Snapshot Ensembles: Train 1, get M for free
by Gao Huang, Yixuan Li, Geoff Pleiss, Zhuang Liu, John E. Hopcroft, Kilian Q. Weinberger
Yet another paper with a simple trick and great results, though this one has potentially more theory to it. Normally in training we throw in some kind of SGD-optimizer, train till convergence, then call it a day.

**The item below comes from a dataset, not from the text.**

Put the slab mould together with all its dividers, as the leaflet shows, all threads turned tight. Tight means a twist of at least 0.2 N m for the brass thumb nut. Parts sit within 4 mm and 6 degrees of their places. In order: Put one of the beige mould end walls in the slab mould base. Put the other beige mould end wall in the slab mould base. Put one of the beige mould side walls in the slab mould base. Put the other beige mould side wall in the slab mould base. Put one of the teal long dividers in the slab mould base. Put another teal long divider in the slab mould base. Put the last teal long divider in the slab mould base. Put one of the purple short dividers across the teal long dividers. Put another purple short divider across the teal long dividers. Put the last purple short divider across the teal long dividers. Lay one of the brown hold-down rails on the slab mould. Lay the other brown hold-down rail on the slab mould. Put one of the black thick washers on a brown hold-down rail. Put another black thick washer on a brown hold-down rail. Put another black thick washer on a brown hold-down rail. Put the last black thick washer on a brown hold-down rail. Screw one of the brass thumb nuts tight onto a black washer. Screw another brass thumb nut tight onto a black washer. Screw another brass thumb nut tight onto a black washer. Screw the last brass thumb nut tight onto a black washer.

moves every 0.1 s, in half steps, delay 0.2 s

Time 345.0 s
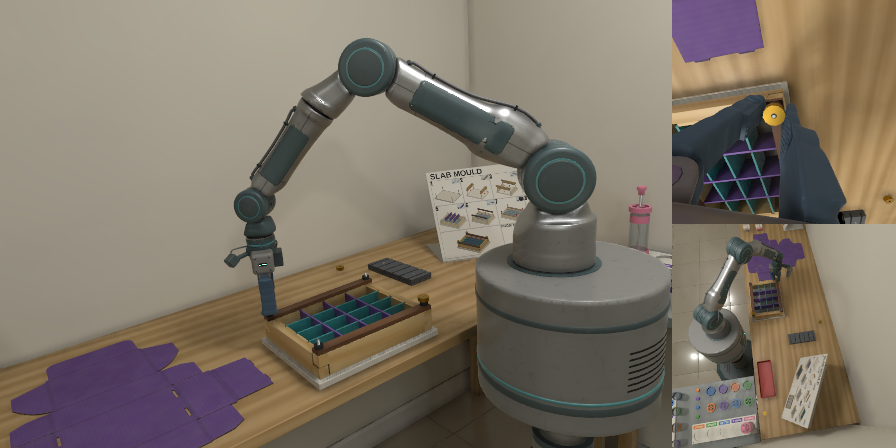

If we want an ensemble of networks (not a "pseudo-ensemble" like dropout), we'll need to do this $N$ times. This paper proposes an alternative approach for getting ensembles without having to train start-to-finish multiple times. The basic idea is to train as a cyclic (think cosines) learning rate, first going fast to slow (so we sort of reach a minima), take a snapshot, and then jacking it back to a fast learning rate again (so we hop out of the minima, presumably headed toward another minima). In this manner, we get multiple local minima that we can ensemble. Amazingly, we can do this in approximately the same time as training a single network start-to-end. I'm guess that's because since we have multiple minima, we're less concerned with getting that the minima just right and can thus train less carefully/more quickly.
Look, Listen and Learn
by Relja Arandjelović, Andrew Zisserman
Yet another paper with a simple trick and great results. The context here is that we have a lot of audio/video content that may not be labeled, so we can only do unsupervised training. We want to turn that into a labeled dataset for supervised training - so the idea here is to separate the audio and video, present them separately to the network (where they may not be from the same time slice), and ask the network to guess if the audio and video match. In this way, we're forcing the network to learn about how much the audio and video should match, and getting some semantic content out of it. The model can then be transfer-learned to other pure audio/visual tasks. Might be a good idea to run on the YouTube-8m Dataset.
More Pytorch Tutorials
by Yunjei Choi
I've been having a ton of fun with PyTorch (being able to debug models in-Python is such a game-changer), but it's still a relatively nascent framework with best practices for many common setups still being worke dout. Tutorials and examples like this are a god-send for learning PyTorch and learning it well. I'll find myself working through many of these in the coming weeks I presume.
Contents of this post are intended for entertainment, and only secondarily for information purposes. All opinions, omissions, mistakes and misunderstandings are my own.